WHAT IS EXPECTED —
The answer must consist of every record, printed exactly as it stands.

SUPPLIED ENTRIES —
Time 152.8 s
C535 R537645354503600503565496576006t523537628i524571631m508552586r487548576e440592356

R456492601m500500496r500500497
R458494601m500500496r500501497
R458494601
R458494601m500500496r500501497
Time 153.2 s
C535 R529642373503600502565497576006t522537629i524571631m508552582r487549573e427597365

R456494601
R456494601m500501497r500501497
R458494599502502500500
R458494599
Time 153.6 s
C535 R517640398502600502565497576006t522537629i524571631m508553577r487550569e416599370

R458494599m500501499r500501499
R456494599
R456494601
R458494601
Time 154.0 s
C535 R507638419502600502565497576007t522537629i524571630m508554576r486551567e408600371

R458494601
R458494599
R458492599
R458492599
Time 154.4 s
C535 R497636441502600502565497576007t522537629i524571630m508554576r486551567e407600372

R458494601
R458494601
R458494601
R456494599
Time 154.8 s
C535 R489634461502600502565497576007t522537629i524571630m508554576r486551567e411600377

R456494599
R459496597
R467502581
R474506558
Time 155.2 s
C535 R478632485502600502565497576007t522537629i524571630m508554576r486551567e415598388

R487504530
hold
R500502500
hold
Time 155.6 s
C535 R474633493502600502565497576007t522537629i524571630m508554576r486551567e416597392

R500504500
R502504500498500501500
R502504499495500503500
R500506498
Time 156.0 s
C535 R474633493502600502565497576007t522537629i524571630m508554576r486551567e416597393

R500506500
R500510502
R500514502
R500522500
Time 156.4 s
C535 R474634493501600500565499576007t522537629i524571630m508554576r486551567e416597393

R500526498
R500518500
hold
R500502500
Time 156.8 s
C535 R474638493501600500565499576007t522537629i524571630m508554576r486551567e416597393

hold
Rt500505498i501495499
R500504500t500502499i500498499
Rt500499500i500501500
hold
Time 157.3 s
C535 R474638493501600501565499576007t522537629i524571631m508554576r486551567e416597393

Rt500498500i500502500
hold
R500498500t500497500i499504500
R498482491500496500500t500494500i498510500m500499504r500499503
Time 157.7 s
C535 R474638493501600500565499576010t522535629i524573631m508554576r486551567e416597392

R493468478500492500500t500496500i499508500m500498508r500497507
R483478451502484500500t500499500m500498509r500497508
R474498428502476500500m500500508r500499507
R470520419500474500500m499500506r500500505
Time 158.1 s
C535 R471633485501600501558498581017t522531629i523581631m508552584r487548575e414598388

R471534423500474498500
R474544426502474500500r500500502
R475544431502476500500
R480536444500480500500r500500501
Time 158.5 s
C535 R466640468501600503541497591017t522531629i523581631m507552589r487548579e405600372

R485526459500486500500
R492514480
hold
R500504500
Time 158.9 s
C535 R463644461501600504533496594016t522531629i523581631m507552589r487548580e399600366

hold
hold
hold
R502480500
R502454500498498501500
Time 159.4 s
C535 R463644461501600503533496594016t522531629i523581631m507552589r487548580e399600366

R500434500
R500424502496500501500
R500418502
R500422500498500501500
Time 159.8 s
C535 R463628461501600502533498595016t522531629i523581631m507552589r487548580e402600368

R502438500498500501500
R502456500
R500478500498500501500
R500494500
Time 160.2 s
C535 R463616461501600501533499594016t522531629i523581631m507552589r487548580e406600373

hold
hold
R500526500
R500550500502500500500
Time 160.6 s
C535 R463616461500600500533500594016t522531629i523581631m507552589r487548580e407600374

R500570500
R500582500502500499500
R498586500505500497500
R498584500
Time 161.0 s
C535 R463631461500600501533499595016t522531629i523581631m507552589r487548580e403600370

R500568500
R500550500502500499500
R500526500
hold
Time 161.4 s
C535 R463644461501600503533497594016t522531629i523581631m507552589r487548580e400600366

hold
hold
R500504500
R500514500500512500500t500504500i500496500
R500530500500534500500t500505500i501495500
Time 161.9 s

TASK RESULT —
Time 152.8 s
C535 R537645354503600503565496576006t523537628i524571631m508552586r487548576e440592356

R456492601m500500496r500500497
R458494601m500500496r500501497
R458494601
R458494601m500500496r500501497
Time 153.2 s
C535 R529642373503600502565497576006t522537629i524571631m508552582r487549573e427597365

R456494601
R456494601m500501497r500501497
R458494599502502500500
R458494599
Time 153.6 s
C535 R517640398502600502565497576006t522537629i524571631m508553577r487550569e416599370

R458494599m500501499r500501499
R456494599
R456494601
R458494601
Time 154.0 s
C535 R507638419502600502565497576007t522537629i524571630m508554576r486551567e408600371

R458494601
R458494599
R458492599
R458492599
Time 154.4 s
C535 R497636441502600502565497576007t522537629i524571630m508554576r486551567e407600372

R458494601
R458494601
R458494601
R456494599
Time 154.8 s
C535 R489634461502600502565497576007t522537629i524571630m508554576r486551567e411600377

R456494599
R459496597
R467502581
R474506558
Time 155.2 s
C535 R478632485502600502565497576007t522537629i524571630m508554576r486551567e415598388

R487504530
hold
R500502500
hold
Time 155.6 s
C535 R474633493502600502565497576007t522537629i524571630m508554576r486551567e416597392

R500504500
R502504500498500501500
R502504499495500503500
R500506498
Time 156.0 s
C535 R474633493502600502565497576007t522537629i524571630m508554576r486551567e416597393

R500506500
R500510502
R500514502
R500522500
Time 156.4 s
C535 R474634493501600500565499576007t522537629i524571630m508554576r486551567e416597393

R500526498
R500518500
hold
R500502500
Time 156.8 s
C535 R474638493501600500565499576007t522537629i524571630m508554576r486551567e416597393

hold
Rt500505498i501495499
R500504500t500502499i500498499
Rt500499500i500501500
hold
Time 157.3 s
C535 R474638493501600501565499576007t522537629i524571631m508554576r486551567e416597393

Rt500498500i500502500
hold
R500498500t500497500i499504500
R498482491500496500500t500494500i498510500m500499504r500499503
Time 157.7 s
C535 R474638493501600500565499576010t522535629i524573631m508554576r486551567e416597392

R493468478500492500500t500496500i499508500m500498508r500497507
R483478451502484500500t500499500m500498509r500497508
R474498428502476500500m500500508r500499507
R470520419500474500500m499500506r500500505
Time 158.1 s
C535 R471633485501600501558498581017t522531629i523581631m508552584r487548575e414598388

R471534423500474498500
R474544426502474500500r500500502
R475544431502476500500
R480536444500480500500r500500501
Time 158.5 s
C535 R466640468501600503541497591017t522531629i523581631m507552589r487548579e405600372

R485526459500486500500
R492514480
hold
R500504500
Time 158.9 s
C535 R463644461501600504533496594016t522531629i523581631m507552589r487548580e399600366

hold
hold
hold
R502480500
R502454500498498501500
Time 159.4 s
C535 R463644461501600503533496594016t522531629i523581631m507552589r487548580e399600366

R500434500
R500424502496500501500
R500418502
R500422500498500501500
Time 159.8 s
C535 R463628461501600502533498595016t522531629i523581631m507552589r487548580e402600368

R502438500498500501500
R502456500
R500478500498500501500
R500494500
Time 160.2 s
C535 R463616461501600501533499594016t522531629i523581631m507552589r487548580e406600373

hold
hold
R500526500
R500550500502500500500
Time 160.6 s
C535 R463616461500600500533500594016t522531629i523581631m507552589r487548580e407600374

R500570500
R500582500502500499500
R498586500505500497500
R498584500
Time 161.0 s
C535 R463631461500600501533499595016t522531629i523581631m507552589r487548580e403600370

R500568500
R500550500502500499500
R500526500
hold
Time 161.4 s
C535 R463644461501600503533497594016t522531629i523581631m507552589r487548580e400600366

hold
hold
R500504500
R500514500500512500500t500504500i500496500
R500530500500534500500t500505500i501495500
Time 161.9 s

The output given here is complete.